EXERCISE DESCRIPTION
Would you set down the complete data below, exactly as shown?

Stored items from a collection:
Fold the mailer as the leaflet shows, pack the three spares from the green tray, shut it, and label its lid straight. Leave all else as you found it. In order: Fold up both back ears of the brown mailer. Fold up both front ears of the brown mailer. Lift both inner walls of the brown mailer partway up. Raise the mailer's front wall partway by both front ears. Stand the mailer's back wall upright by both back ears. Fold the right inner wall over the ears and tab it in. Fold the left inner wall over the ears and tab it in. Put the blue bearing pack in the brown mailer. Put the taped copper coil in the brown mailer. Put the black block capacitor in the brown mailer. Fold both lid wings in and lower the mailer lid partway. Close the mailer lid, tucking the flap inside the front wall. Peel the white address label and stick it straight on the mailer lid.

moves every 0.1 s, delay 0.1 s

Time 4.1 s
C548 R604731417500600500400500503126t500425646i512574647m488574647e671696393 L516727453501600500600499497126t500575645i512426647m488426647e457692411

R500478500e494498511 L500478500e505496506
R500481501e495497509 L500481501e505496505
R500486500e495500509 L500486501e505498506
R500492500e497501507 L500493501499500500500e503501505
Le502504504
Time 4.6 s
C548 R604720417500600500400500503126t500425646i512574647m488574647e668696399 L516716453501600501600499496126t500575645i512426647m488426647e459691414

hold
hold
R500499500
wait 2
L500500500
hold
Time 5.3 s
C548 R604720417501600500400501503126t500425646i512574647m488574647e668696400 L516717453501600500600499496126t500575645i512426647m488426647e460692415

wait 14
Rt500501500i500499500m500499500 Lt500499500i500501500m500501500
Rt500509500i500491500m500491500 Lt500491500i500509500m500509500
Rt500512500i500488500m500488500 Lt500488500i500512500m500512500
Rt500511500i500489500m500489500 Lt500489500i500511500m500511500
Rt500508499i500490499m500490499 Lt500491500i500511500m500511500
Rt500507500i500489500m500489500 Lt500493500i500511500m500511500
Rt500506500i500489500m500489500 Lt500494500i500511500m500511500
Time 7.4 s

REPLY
Fold the mailer as the leaflet shows, pack the three spares from the green tray, shut it, and label its lid straight. Leave all else as you found it. In order: Fold up both back ears of the brown mailer. Fold up both front ears of the brown mailer. Lift both inner walls of the brown mailer partway up. Raise the mailer's front wall partway by both front ears. Stand the mailer's back wall upright by both back ears. Fold the right inner wall over the ears and tab it in. Fold the left inner wall over the ears and tab it in. Put the blue bearing pack in the brown mailer. Put the taped copper coil in the brown mailer. Put the black block capacitor in the brown mailer. Fold both lid wings in and lower the mailer lid partway. Close the mailer lid, tucking the flap inside the front wall. Peel the white address label and stick it straight on the mailer lid.

moves every 0.1 s, delay 0.1 s

Time 4.1 s
C548 R604731417500600500400500503126t500425646i512574647m488574647e671696393 L516727453501600500600499497126t500575645i512426647m488426647e457692411

R500478500e494498511 L500478500e505496506
R500481501e495497509 L500481501e505496505
R500486500e495500509 L500486501e505498506
R500492500e497501507 L500493501499500500500e503501505
Le502504504
Time 4.6 s
C548 R604720417500600500400500503126t500425646i512574647m488574647e668696399 L516716453501600501600499496126t500575645i512426647m488426647e459691414

hold
hold
R500499500
wait 2
L500500500
hold
Time 5.3 s
C548 R604720417501600500400501503126t500425646i512574647m488574647e668696400 L516717453501600500600499496126t500575645i512426647m488426647e460692415

wait 14
Rt500501500i500499500m500499500 Lt500499500i500501500m500501500
Rt500509500i500491500m500491500 Lt500491500i500509500m500509500
Rt500512500i500488500m500488500 Lt500488500i500512500m500512500
Rt500511500i500489500m500489500 Lt500489500i500511500m500511500
Rt500508499i500490499m500490499 Lt500491500i500511500m500511500
Rt500507500i500489500m500489500 Lt500493500i500511500m500511500
Rt500506500i500489500m500489500 Lt500494500i500511500m500511500
Time 7.4 s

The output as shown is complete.